幹細胞移植

造血幹細胞移植

 血液のがんに罹患すると、抗がん剤治療や放射線療法を実施します。しかし通常の抗がん剤治療や放射線療法では治癒しない場合があり、より大量の抗がん剤や放射線が必要となります。しかしその治療は骨髄中の正常の造血幹細胞にも影響を及ぼし、白血球減少、貧血、血小板減少などの造血障害を引き起こします。また造血幹細胞自身が病気におかされ、正常に造血が行れなかったり、重い免疫不全などに陥る場合があります。「同種造血幹細胞移植」は、これらの原因で障害された造血幹細胞を健康な人(ドナー)の造血幹細胞に置き換える治療法です。骨髄から採取した細胞の移植を「骨髄移植」、末梢血から採取した細胞の移植を「末梢血幹細胞移植」、さい帯血を用いるものを「さい帯血移植」といいます。
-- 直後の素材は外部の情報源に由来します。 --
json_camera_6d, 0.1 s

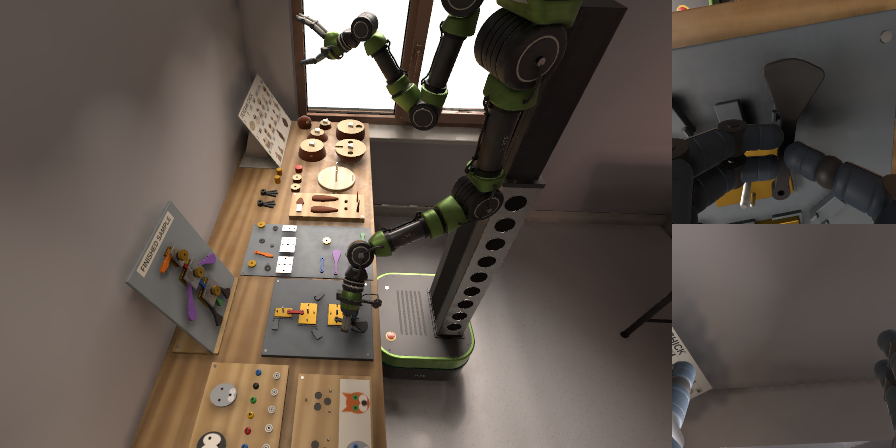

骨髄移植と末梢血幹細胞移植は、わが国では血縁者間移植としてそれぞれ1万件以上、非血縁者間骨髄移植が2万件以上、さい帯血移植も1万件以上すでに行われています。また患者さん自身の造血幹細胞を移植する自家移植の件数は3万件以上に達しています。
造血幹細胞は基本的には骨髄に存在しますが、G-CSF(顆粒球コロニー刺激因子)を投与すると、骨髄から全身の血液中に流れ出すことがあります。この流れ出した造血幹細胞を「末梢血幹細胞」と呼んでいます。また、赤ちゃんとお母さんを結ぶへその緒のことをさい帯と呼びますが、さい帯と胎盤の中に含まれるさい帯血にも造血幹細胞が存在し移植に用いられます。

造血幹細胞とは

造血幹細胞移植の種類と方法

 患者さんには移植の前に約1週間かけて、大量の抗がん剤投与や全身への放射線照射が行われます。これを移植前処置といいます。この治療によって病的な細胞が減少しますが、同時に正常な造血幹細胞も破壊されます。それに伴って血液中の正常の白血球も極端に減少するため患者さんは感染症を合併しやすくなり、患者さんは移植前処置の前後から移植後に正常な血液細胞が造られて安定した数になるまで、清浄な空気が流れる移植用の病室(いわゆるクリーンルーム)で過ごすことになります。移植当日は、骨髄、末梢血あるいはさい帯血から採取されたドナーさんの造血幹細胞(同種移植)、もしくはあらかじめ保存しておいた患者さん自身の造血幹細胞(自家移植)を患者さんの静脈から点滴で注入します。